There are also many parents who ask me how to deal with their children’s fever. On the Internet, some people take antipyretics when the temperature is above 38.5, and some people say they can take antipyretics to enhance their immunity. In fact, there is really no need to stick to the temperature. Among the pediatricians I have contacted, some believe that as long as the child is in good spirits, it can be treated even if the temperature is 39 degrees. For cooling and observation, some people advocate that medication can be given at 38 degrees Celsius to avoid febrile convulsions. The core judgment criterion is always the child's condition: if the child can run, play and eat, there is no need to rush to give medicine even if the fever reaches 38.8 degrees Celsius. If the temperature is 38.8 degrees Celsius or 38.8 degrees Celsius, there is no need to rush to the hospital. Oh, by the way, don’t believe in the trick of covering up sweat to reduce fever. Last year, our department admitted a 1-year-old baby with a fever of 39 degrees. The parents wrapped him in three quilts to cover up the sweat. When he was delivered, he already suffered from heat stroke. It took him three days to rescue him before he was out of danger. This is really a hard lesson.

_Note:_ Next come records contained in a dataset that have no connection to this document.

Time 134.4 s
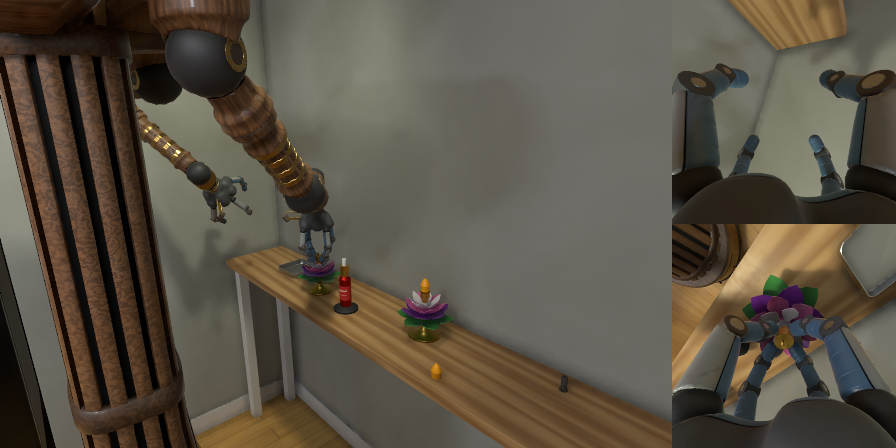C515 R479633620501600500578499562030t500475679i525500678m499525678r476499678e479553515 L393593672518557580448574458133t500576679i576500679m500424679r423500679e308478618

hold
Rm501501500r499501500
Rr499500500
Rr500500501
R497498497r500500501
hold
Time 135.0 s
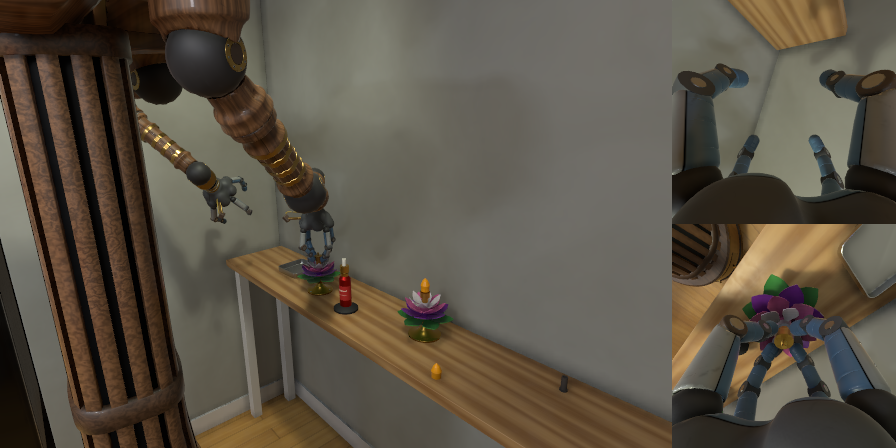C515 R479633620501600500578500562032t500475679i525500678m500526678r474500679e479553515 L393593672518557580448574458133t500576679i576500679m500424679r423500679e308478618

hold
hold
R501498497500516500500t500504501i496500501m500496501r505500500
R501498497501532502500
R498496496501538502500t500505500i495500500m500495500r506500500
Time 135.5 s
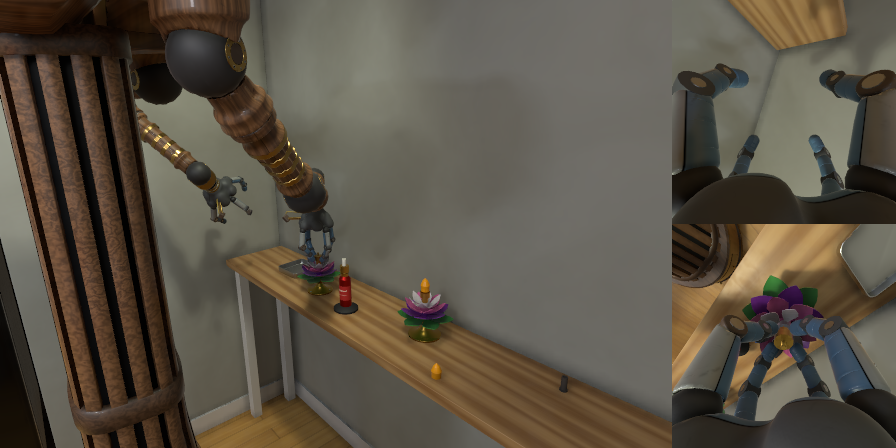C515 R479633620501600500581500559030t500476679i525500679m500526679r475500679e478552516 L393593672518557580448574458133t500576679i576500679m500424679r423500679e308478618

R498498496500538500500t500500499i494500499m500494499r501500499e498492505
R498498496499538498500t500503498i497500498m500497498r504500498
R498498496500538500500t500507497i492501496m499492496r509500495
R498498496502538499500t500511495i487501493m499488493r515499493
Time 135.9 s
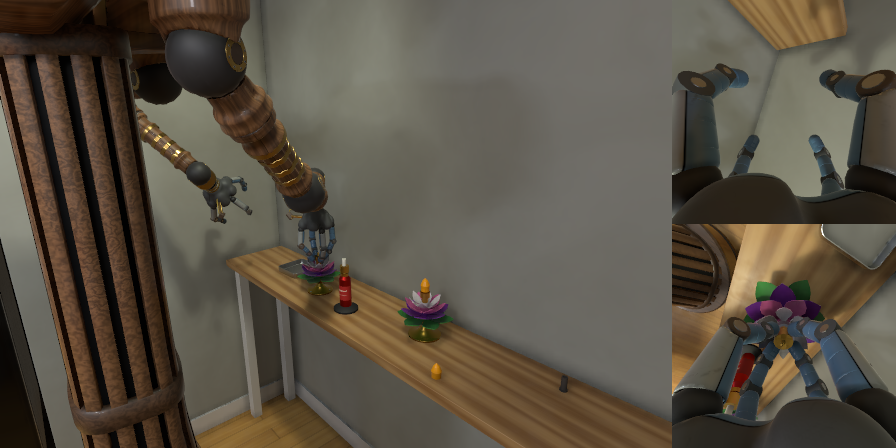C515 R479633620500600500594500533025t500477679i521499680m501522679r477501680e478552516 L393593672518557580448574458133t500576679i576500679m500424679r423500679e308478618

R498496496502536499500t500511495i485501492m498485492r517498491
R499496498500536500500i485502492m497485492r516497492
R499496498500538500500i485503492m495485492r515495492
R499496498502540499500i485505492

Oh, by the way, last time a parent asked me if I wanted to spend more than 3,000 to get a first aid certificate. She said that the certificate is internationally accepted. I directly advised her not to spend this wasted money. If you just protect your own children and the children of relatives around you, follow free open classes at community hospitals and local Red Cross societies, practice the Heimlich and CPR gestures twice, and read through the thin booklet distributed for free, it will be enough. When we ordinary people learn this, we are not meant to be professional first aiders, but we want to not do any harm to the children during the golden ten minutes when 120 arrives, and we can do whatever we can to help the children, right?